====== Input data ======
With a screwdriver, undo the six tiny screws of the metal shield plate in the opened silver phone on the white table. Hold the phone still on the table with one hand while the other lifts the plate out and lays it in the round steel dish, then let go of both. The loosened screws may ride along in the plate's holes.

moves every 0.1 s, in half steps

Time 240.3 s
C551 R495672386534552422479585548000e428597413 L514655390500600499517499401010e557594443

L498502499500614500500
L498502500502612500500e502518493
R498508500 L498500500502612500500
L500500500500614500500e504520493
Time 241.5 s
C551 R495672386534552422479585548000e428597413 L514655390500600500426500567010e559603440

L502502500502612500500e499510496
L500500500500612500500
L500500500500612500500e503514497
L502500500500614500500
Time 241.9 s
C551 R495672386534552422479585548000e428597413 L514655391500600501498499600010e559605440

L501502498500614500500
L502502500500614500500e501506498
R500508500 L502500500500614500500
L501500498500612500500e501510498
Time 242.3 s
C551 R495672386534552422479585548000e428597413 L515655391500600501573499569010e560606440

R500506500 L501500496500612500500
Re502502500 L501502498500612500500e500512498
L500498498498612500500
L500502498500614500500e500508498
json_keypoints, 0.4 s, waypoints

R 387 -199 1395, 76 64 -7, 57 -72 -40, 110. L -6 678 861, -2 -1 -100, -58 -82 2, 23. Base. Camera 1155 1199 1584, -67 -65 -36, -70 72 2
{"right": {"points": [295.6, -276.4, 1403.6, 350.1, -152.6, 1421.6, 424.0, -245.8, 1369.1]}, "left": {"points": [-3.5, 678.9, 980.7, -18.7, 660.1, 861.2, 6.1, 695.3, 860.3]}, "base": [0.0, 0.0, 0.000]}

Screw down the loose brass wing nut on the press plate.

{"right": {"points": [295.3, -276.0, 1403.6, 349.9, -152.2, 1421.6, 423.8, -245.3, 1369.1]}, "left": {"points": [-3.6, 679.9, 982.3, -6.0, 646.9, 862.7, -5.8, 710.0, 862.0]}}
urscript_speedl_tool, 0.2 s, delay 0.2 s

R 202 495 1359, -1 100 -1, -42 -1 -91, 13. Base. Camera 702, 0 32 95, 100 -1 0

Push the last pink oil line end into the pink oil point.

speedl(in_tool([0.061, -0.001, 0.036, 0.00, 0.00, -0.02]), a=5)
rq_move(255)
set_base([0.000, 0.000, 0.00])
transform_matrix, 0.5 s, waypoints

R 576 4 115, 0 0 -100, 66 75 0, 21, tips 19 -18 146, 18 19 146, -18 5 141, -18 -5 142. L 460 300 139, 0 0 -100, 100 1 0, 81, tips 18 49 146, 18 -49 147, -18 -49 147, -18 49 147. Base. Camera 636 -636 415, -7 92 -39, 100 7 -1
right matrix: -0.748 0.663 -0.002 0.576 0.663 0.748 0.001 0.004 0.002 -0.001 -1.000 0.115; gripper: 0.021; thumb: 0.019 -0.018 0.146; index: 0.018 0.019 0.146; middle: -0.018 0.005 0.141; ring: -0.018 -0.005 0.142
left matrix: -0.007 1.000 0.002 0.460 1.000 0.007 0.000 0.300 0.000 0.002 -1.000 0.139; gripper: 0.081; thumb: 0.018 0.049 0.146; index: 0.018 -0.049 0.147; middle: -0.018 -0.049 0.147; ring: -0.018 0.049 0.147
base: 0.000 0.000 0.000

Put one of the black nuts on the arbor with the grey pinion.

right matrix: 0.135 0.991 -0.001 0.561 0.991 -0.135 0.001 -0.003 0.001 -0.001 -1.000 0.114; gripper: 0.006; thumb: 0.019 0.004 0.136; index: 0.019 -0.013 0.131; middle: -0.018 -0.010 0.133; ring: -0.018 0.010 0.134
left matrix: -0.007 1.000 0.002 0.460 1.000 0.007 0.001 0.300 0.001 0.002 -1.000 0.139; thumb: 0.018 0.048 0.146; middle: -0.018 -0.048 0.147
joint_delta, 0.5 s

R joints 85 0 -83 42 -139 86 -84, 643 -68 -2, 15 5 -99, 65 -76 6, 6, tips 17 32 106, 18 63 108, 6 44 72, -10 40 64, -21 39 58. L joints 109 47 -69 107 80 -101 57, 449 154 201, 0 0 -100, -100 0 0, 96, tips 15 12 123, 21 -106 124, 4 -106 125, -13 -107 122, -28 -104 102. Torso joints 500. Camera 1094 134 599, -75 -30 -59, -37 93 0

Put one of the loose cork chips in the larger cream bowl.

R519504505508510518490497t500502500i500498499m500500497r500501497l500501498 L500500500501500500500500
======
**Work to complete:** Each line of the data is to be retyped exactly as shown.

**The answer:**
With a screwdriver, undo the six tiny screws of the metal shield plate in the opened silver phone on the white table. Hold the phone still on the table with one hand while the other lifts the plate out and lays it in the round steel dish, then let go of both. The loosened screws may ride along in the plate's holes.

moves every 0.1 s, in half steps

Time 240.3 s
C551 R495672386534552422479585548000e428597413 L514655390500600499517499401010e557594443

L498502499500614500500
L498502500502612500500e502518493
R498508500 L498500500502612500500
L500500500500614500500e504520493
Time 241.5 s
C551 R495672386534552422479585548000e428597413 L514655390500600500426500567010e559603440

L502502500502612500500e499510496
L500500500500612500500
L500500500500612500500e503514497
L502500500500614500500
Time 241.9 s
C551 R495672386534552422479585548000e428597413 L514655391500600501498499600010e559605440

L501502498500614500500
L502502500500614500500e501506498
R500508500 L502500500500614500500
L501500498500612500500e501510498
Time 242.3 s
C551 R495672386534552422479585548000e428597413 L515655391500600501573499569010e560606440

R500506500 L501500496500612500500
Re502502500 L501502498500612500500e500512498
L500498498498612500500
L500502498500614500500e500508498
json_keypoints, 0.4 s, waypoints

R 387 -199 1395, 76 64 -7, 57 -72 -40, 110. L -6 678 861, -2 -1 -100, -58 -82 2, 23. Base. Camera 1155 1199 1584, -67 -65 -36, -70 72 2
{"right": {"points": [295.6, -276.4, 1403.6, 350.1, -152.6, 1421.6, 424.0, -245.8, 1369.1]}, "left": {"points": [-3.5, 678.9, 980.7, -18.7, 660.1, 861.2, 6.1, 695.3, 860.3]}, "base": [0.0, 0.0, 0.000]}

Screw down the loose brass wing nut on the press plate.

{"right": {"points": [295.3, -276.0, 1403.6, 349.9, -152.2, 1421.6, 423.8, -245.3, 1369.1]}, "left": {"points": [-3.6, 679.9, 982.3, -6.0, 646.9, 862.7, -5.8, 710.0, 862.0]}}
urscript_speedl_tool, 0.2 s, delay 0.2 s

R 202 495 1359, -1 100 -1, -42 -1 -91, 13. Base. Camera 702, 0 32 95, 100 -1 0

Push the last pink oil line end into the pink oil point.

speedl(in_tool([0.061, -0.001, 0.036, 0.00, 0.00, -0.02]), a=5)
rq_move(255)
set_base([0.000, 0.000, 0.00])
transform_matrix, 0.5 s, waypoints

R 576 4 115, 0 0 -100, 66 75 0, 21, tips 19 -18 146, 18 19 146, -18 5 141, -18 -5 142. L 460 300 139, 0 0 -100, 100 1 0, 81, tips 18 49 146, 18 -49 147, -18 -49 147, -18 49 147. Base. Camera 636 -636 415, -7 92 -39, 100 7 -1
right matrix: -0.748 0.663 -0.002 0.576 0.663 0.748 0.001 0.004 0.002 -0.001 -1.000 0.115; gripper: 0.021; thumb: 0.019 -0.018 0.146; index: 0.018 0.019 0.146; middle: -0.018 0.005 0.141; ring: -0.018 -0.005 0.142
left matrix: -0.007 1.000 0.002 0.460 1.000 0.007 0.000 0.300 0.000 0.002 -1.000 0.139; gripper: 0.081; thumb: 0.018 0.049 0.146; index: 0.018 -0.049 0.147; middle: -0.018 -0.049 0.147; ring: -0.018 0.049 0.147
base: 0.000 0.000 0.000

Put one of the black nuts on the arbor with the grey pinion.

right matrix: 0.135 0.991 -0.001 0.561 0.991 -0.135 0.001 -0.003 0.001 -0.001 -1.000 0.114; gripper: 0.006; thumb: 0.019 0.004 0.136; index: 0.019 -0.013 0.131; middle: -0.018 -0.010 0.133; ring: -0.018 0.010 0.134
left matrix: -0.007 1.000 0.002 0.460 1.000 0.007 0.001 0.300 0.001 0.002 -1.000 0.139; thumb: 0.018 0.048 0.146; middle: -0.018 -0.048 0.147
joint_delta, 0.5 s

R joints 85 0 -83 42 -139 86 -84, 643 -68 -2, 15 5 -99, 65 -76 6, 6, tips 17 32 106, 18 63 108, 6 44 72, -10 40 64, -21 39 58. L joints 109 47 -69 107 80 -101 57, 449 154 201, 0 0 -100, -100 0 0, 96, tips 15 12 123, 21 -106 124, 4 -106 125, -13 -107 122, -28 -104 102. Torso joints 500. Camera 1094 134 599, -75 -30 -59, -37 93 0

Put one of the loose cork chips in the larger cream bowl.

R519504505508510518490497t500502500i500498499m500500497r500501497l500501498 L500500500501500500500500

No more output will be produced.